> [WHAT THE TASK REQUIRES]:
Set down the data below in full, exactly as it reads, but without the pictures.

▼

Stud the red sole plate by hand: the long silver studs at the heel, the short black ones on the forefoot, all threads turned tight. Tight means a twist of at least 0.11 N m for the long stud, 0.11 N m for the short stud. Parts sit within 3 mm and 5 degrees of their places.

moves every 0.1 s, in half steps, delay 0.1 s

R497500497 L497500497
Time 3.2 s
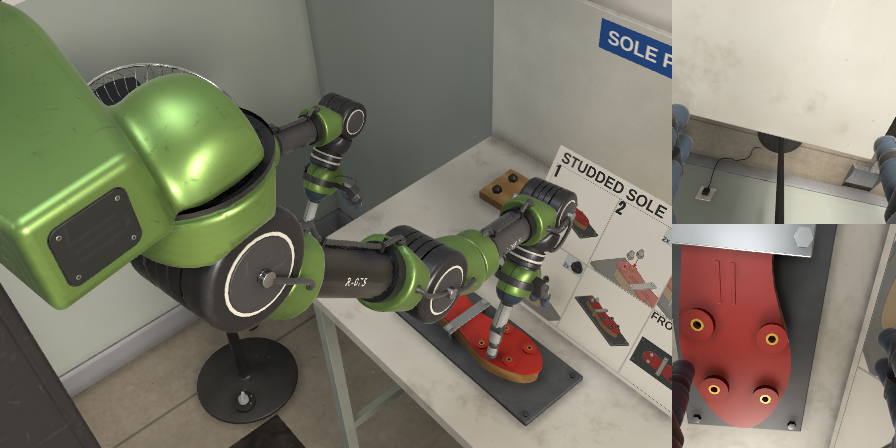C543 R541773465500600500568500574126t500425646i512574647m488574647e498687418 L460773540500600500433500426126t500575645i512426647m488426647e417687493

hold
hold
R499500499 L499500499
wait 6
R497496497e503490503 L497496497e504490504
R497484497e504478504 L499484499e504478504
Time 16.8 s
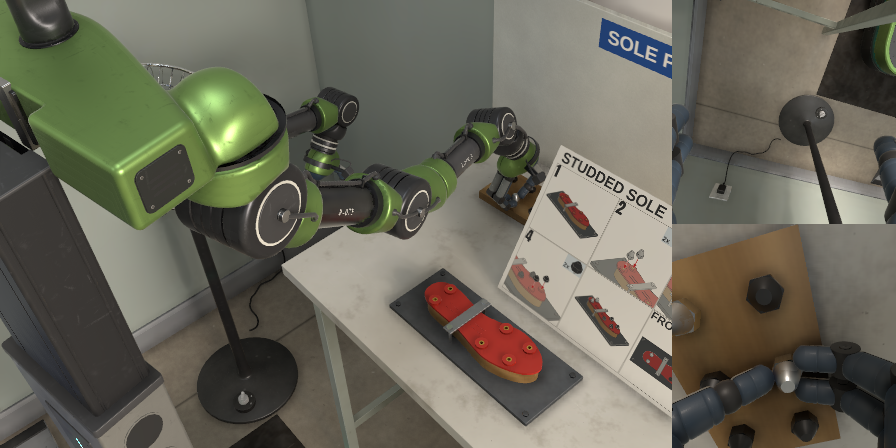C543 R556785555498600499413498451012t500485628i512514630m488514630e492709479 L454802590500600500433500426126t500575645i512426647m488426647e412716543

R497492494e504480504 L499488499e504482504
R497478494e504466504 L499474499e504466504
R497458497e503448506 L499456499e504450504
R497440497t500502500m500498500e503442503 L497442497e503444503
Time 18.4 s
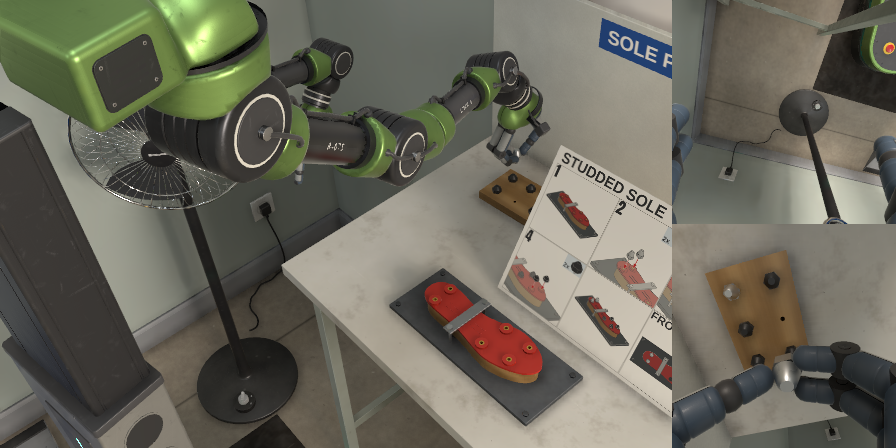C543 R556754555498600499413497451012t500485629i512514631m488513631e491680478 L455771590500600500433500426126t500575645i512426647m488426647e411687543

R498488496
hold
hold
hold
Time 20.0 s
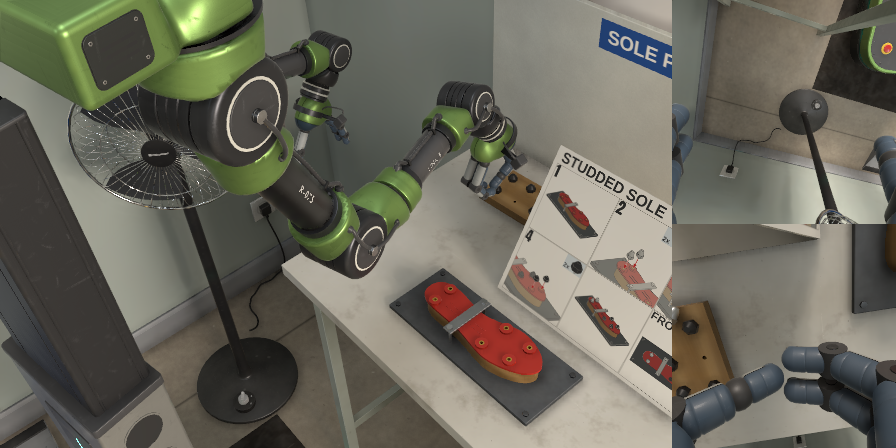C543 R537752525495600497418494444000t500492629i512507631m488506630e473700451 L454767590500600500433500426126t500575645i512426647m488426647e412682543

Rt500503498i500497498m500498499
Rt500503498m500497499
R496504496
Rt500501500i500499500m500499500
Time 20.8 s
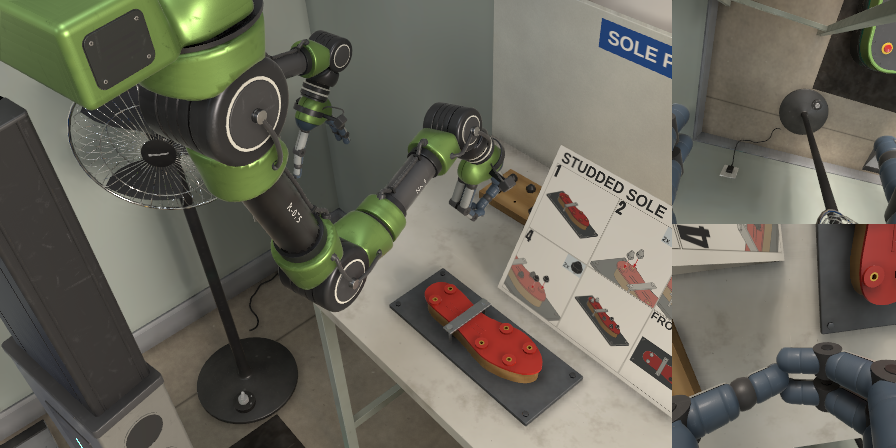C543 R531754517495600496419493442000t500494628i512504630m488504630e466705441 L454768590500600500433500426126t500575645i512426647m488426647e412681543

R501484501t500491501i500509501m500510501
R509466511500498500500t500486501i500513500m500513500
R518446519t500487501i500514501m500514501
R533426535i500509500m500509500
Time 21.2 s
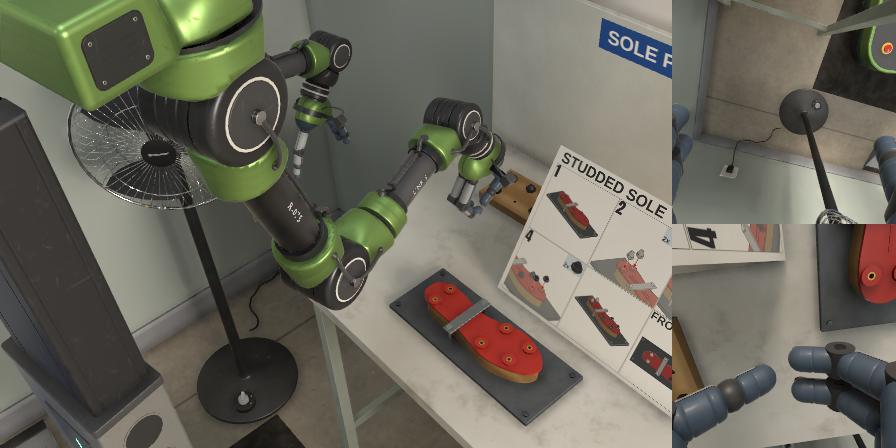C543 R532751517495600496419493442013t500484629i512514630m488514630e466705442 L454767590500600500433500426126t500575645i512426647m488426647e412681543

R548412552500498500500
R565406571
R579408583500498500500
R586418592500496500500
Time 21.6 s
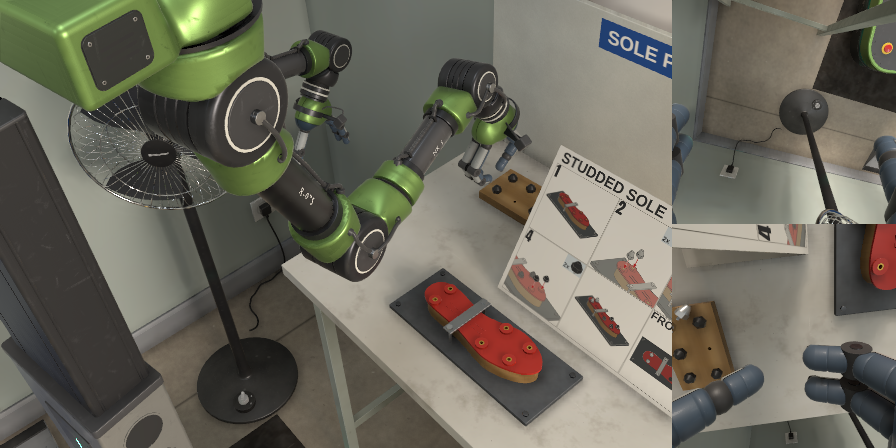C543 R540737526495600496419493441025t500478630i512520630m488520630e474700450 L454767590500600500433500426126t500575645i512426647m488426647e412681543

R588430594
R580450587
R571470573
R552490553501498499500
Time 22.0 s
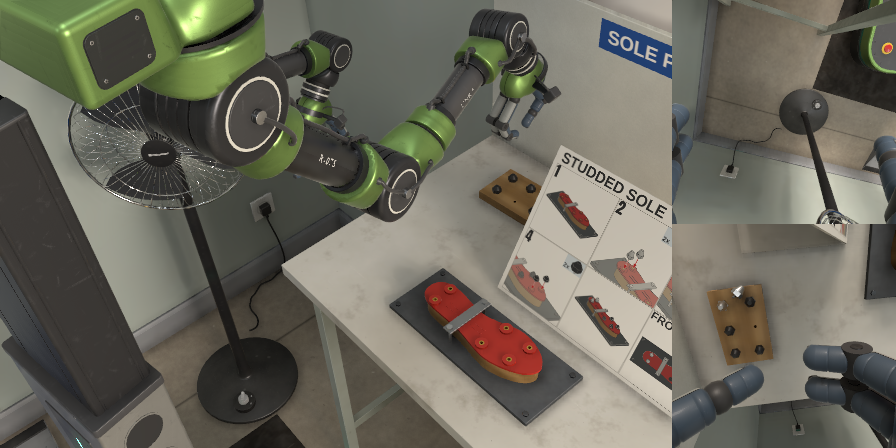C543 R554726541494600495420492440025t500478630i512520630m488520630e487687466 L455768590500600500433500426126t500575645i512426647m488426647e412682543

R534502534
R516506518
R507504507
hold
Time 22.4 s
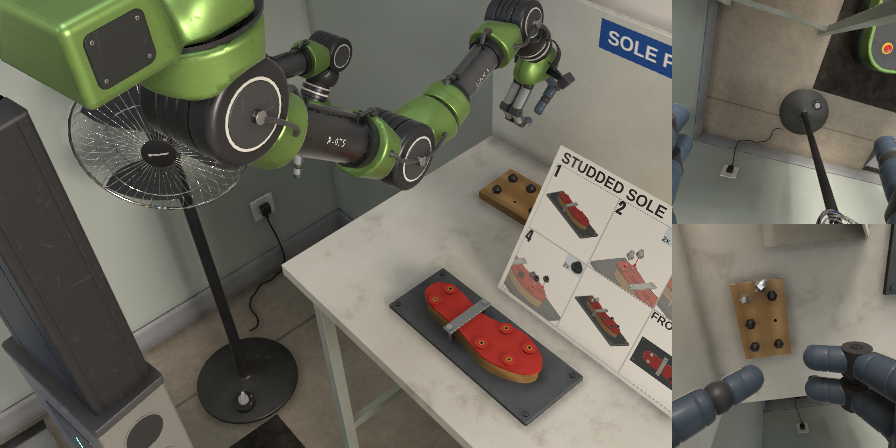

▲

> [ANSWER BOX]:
Stud the red sole plate by hand: the long silver studs at the heel, the short black ones on the forefoot, all threads turned tight. Tight means a twist of at least 0.11 N m for the long stud, 0.11 N m for the short stud. Parts sit within 3 mm and 5 degrees of their places.

moves every 0.1 s, in half steps, delay 0.1 s

R497500497 L497500497
Time 3.2 s
C543 R541773465500600500568500574126t500425646i512574647m488574647e498687418 L460773540500600500433500426126t500575645i512426647m488426647e417687493

hold
hold
R499500499 L499500499
wait 6
R497496497e503490503 L497496497e504490504
R497484497e504478504 L499484499e504478504
Time 16.8 s
C543 R556785555498600499413498451012t500485628i512514630m488514630e492709479 L454802590500600500433500426126t500575645i512426647m488426647e412716543

R497492494e504480504 L499488499e504482504
R497478494e504466504 L499474499e504466504
R497458497e503448506 L499456499e504450504
R497440497t500502500m500498500e503442503 L497442497e503444503
Time 18.4 s
C543 R556754555498600499413497451012t500485629i512514631m488513631e491680478 L455771590500600500433500426126t500575645i512426647m488426647e411687543

R498488496
hold
hold
hold
Time 20.0 s
C543 R537752525495600497418494444000t500492629i512507631m488506630e473700451 L454767590500600500433500426126t500575645i512426647m488426647e412682543

Rt500503498i500497498m500498499
Rt500503498m500497499
R496504496
Rt500501500i500499500m500499500
Time 20.8 s
C543 R531754517495600496419493442000t500494628i512504630m488504630e466705441 L454768590500600500433500426126t500575645i512426647m488426647e412681543

R501484501t500491501i500509501m500510501
R509466511500498500500t500486501i500513500m500513500
R518446519t500487501i500514501m500514501
R533426535i500509500m500509500
Time 21.2 s
C543 R532751517495600496419493442013t500484629i512514630m488514630e466705442 L454767590500600500433500426126t500575645i512426647m488426647e412681543

R548412552500498500500
R565406571
R579408583500498500500
R586418592500496500500
Time 21.6 s
C543 R540737526495600496419493441025t500478630i512520630m488520630e474700450 L454767590500600500433500426126t500575645i512426647m488426647e412681543

R588430594
R580450587
R571470573
R552490553501498499500
Time 22.0 s
C543 R554726541494600495420492440025t500478630i512520630m488520630e487687466 L455768590500600500433500426126t500575645i512426647m488426647e412682543

R534502534
R516506518
R507504507
hold
Time 22.4 s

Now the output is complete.